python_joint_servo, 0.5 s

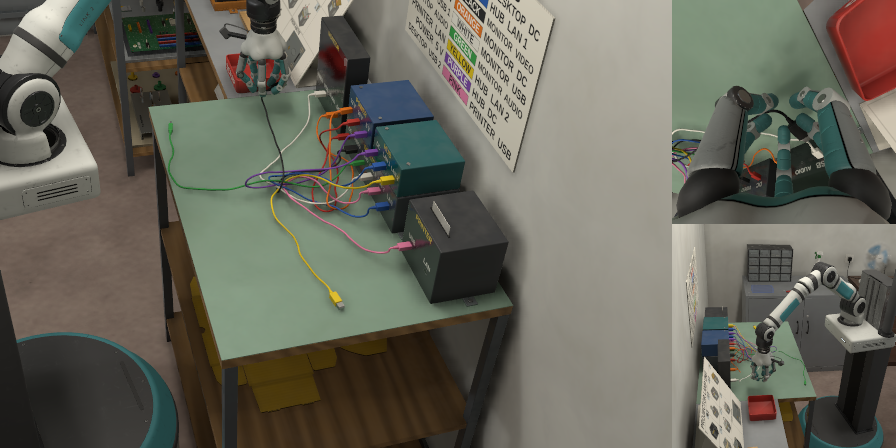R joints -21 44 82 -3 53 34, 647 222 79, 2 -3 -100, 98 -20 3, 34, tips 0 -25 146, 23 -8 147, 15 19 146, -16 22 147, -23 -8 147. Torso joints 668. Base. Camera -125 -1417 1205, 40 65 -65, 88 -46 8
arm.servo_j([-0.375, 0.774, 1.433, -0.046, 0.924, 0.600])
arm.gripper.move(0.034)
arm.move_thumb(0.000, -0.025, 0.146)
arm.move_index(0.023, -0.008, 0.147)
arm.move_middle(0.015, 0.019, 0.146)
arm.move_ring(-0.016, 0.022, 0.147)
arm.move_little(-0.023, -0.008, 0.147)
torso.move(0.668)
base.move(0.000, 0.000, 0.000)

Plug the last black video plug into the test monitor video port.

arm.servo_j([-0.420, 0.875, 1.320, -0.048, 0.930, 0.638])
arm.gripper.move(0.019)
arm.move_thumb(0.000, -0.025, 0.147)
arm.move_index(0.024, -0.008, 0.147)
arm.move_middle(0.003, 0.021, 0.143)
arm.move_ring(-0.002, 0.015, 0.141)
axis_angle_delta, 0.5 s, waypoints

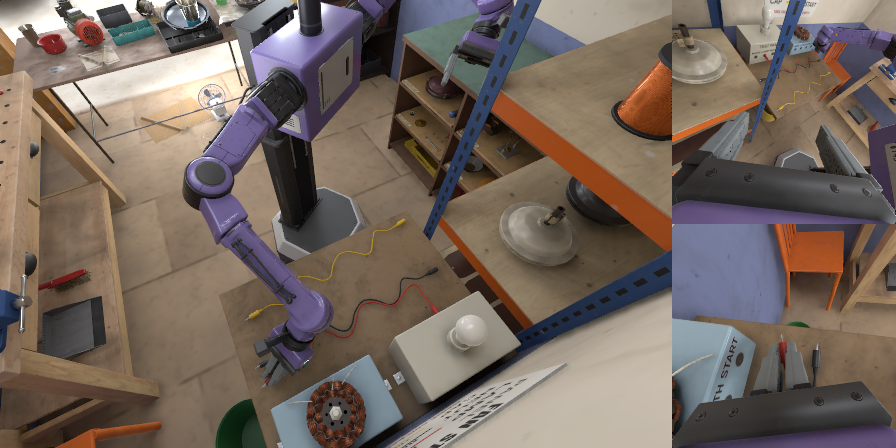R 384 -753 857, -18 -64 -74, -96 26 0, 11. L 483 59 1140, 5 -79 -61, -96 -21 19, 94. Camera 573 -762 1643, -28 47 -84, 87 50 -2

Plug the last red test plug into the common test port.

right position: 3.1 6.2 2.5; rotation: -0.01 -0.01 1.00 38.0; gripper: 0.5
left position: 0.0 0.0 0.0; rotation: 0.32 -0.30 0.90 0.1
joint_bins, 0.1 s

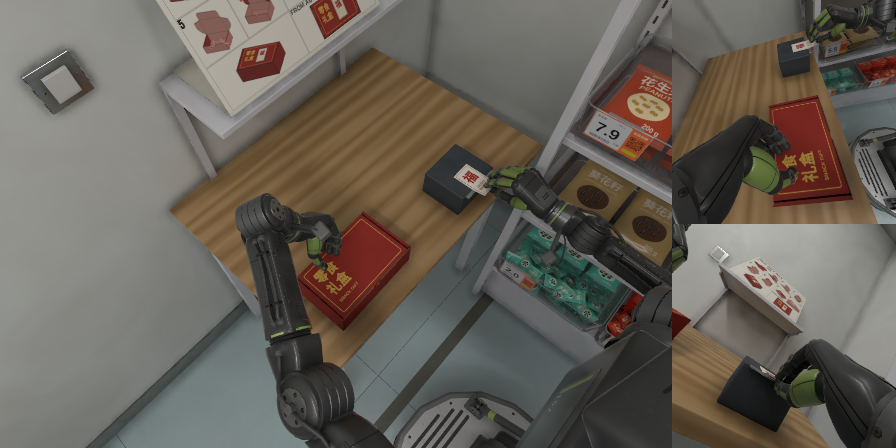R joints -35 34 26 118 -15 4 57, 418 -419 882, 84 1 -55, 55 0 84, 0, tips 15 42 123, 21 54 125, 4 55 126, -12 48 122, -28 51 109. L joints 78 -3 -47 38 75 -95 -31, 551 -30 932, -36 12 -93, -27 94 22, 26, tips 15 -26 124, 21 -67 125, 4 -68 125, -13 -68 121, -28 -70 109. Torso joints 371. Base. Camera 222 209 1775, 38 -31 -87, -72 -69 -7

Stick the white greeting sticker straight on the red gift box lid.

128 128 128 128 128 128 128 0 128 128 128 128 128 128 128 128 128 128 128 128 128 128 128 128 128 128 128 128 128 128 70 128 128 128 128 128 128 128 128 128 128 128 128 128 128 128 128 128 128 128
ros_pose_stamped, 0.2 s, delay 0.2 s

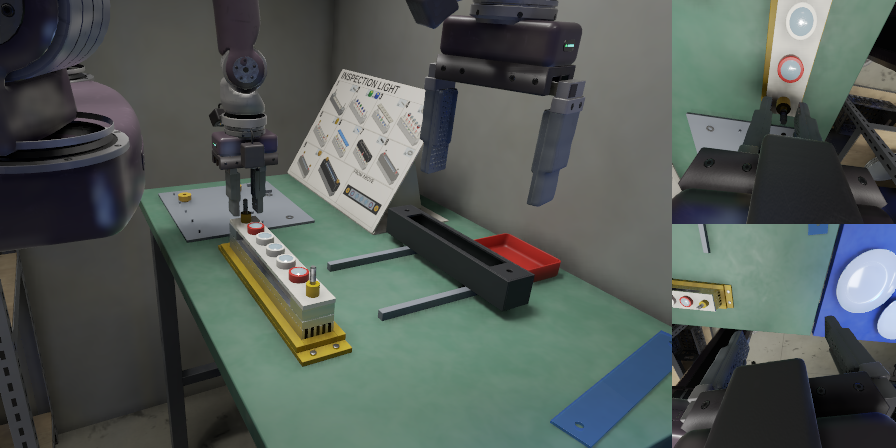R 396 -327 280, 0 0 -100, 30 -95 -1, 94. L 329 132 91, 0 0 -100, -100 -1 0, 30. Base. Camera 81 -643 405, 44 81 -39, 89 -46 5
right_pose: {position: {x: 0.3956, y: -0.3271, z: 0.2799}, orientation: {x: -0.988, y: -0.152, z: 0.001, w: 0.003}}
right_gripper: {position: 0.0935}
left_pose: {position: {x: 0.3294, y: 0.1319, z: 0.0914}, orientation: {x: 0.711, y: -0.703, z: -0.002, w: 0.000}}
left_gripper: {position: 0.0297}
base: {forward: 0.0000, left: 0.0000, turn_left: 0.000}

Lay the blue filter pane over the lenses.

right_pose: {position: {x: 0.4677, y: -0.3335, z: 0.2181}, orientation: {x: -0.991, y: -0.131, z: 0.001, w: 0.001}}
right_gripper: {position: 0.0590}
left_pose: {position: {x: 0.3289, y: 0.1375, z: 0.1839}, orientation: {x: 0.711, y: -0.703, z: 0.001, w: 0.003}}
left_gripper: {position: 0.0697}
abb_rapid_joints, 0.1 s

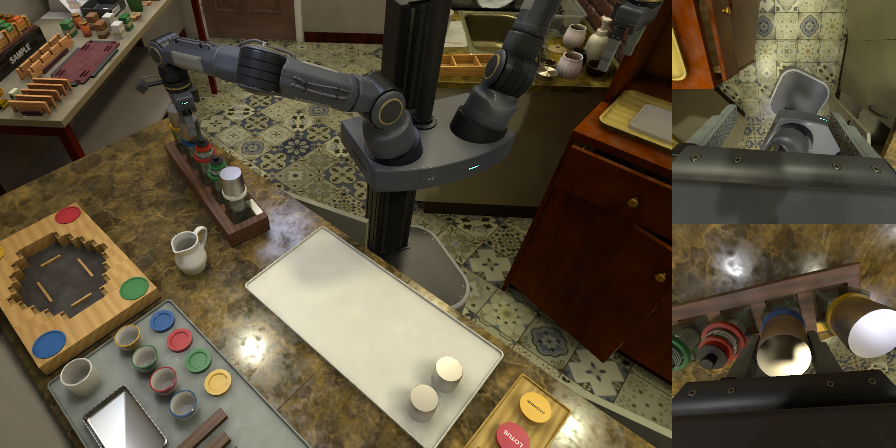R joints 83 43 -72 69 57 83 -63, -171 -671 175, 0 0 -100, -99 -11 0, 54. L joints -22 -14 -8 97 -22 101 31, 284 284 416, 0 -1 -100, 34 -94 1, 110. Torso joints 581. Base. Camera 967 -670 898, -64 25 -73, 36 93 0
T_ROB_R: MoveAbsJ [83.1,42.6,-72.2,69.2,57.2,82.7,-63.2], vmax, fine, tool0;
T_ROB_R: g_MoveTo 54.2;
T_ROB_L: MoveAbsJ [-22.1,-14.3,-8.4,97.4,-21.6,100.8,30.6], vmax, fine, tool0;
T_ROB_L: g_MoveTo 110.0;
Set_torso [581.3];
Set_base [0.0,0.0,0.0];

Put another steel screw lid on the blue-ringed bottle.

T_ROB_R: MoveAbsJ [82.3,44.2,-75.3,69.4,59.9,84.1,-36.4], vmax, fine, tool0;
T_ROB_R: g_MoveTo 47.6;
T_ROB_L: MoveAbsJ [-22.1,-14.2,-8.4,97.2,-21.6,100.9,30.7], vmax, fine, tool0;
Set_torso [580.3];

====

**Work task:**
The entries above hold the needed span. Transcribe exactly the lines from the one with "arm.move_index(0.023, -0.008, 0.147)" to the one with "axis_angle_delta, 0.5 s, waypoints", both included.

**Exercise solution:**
arm.move_index(0.023, -0.008, 0.147)
arm.move_middle(0.015, 0.019, 0.146)
arm.move_ring(-0.016, 0.022, 0.147)
arm.move_little(-0.023, -0.008, 0.147)
torso.move(0.668)
base.move(0.000, 0.000, 0.000)

Plug the last black video plug into the test monitor video port.

arm.servo_j([-0.420, 0.875, 1.320, -0.048, 0.930, 0.638])
arm.gripper.move(0.019)
arm.move_thumb(0.000, -0.025, 0.147)
arm.move_index(0.024, -0.008, 0.147)
arm.move_middle(0.003, 0.021, 0.143)
arm.move_ring(-0.002, 0.015, 0.141)
axis_angle_delta, 0.5 s, waypoints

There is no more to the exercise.